Liquibase has published an executive guide on governed database change for financial institutions, drawing on research from hundreds of engagements across the financial services sector.
The document focuses on what it describes as a persistent technology delivery gap: application code and infrastructure have become automated and auditable, while database changes often remain manual. It is aimed at Chief Information Officers, Chief Technology Officers, platform engineering leaders, database architects, and compliance teams.
The findings suggest that manual execution of database changes remains common across enterprise banks, regional institutions, credit unions, global insurers, payment processors, fintechs, and capital markets firms. The research argues this is not limited to less advanced organisations, but reflects a structural pattern across the sector.
That pattern often leaves database administrators handling routine changes through ticket-based workflows and direct execution in production environments. According to the guide, those processes can create gaps in policy checks, rollback planning, and audit records.

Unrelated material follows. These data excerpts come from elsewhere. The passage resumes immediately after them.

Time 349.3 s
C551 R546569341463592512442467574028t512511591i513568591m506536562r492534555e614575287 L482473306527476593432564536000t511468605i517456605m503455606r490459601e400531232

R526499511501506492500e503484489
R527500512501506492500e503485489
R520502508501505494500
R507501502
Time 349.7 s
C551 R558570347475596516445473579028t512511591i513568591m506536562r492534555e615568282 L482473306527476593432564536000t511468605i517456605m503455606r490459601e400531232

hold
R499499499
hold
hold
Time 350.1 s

Compliance pressure is a major factor behind spending decisions in this area. Frameworks such as SOX, PCI DSS, SOC 2, and DORA were identified as key drivers as institutions move to address weaknesses in database governance.

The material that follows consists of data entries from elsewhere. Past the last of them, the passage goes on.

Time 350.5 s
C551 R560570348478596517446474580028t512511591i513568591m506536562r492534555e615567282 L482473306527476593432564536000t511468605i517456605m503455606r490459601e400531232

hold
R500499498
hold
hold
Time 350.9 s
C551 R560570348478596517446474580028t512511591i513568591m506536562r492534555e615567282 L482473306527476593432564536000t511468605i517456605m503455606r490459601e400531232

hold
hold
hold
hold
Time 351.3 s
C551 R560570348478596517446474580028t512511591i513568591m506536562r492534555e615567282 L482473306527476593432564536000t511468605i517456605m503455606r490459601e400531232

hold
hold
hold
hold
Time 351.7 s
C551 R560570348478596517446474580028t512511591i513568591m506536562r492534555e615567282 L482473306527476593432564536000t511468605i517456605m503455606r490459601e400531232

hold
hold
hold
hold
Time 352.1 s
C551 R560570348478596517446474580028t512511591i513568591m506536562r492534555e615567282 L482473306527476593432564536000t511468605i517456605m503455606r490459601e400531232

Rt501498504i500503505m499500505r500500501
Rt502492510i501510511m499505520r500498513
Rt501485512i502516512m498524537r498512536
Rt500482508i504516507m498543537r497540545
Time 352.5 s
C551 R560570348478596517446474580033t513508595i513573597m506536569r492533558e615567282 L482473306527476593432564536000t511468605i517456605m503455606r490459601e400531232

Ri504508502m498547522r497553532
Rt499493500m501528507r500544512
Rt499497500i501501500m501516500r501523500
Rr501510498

The report also points to a broader operational issue inside large financial groups. Database administrator bottlenecks are becoming a focus of executive mandates aimed at removing routine change activity from manual handling.
Liquibase sets out a phased approach that starts with a small group of applications, then extends through a platform engineering model before wider deployment across the organisation. It also argues that governance strategies must account for the multi-database environments common in financial services, including Oracle, SQL Server, PostgreSQL, Snowflake, DynamoDB, and Databricks.
The company links the issue to a growing debate over artificial intelligence in software delivery, noting that institutions are adding AI tools while still relying on database processes built around human review and manual intervention.
Chris Steffen, Research VP, Enterprise Management Associates, commented on that risk in the guide.
"Financial institutions are entering a phase of AI adoption under a perilous assumption: that governance frameworks built for human-driven systems can simply be extended to autonomous agents," said Chris Steffen, Research VP, Enterprise Management Associates.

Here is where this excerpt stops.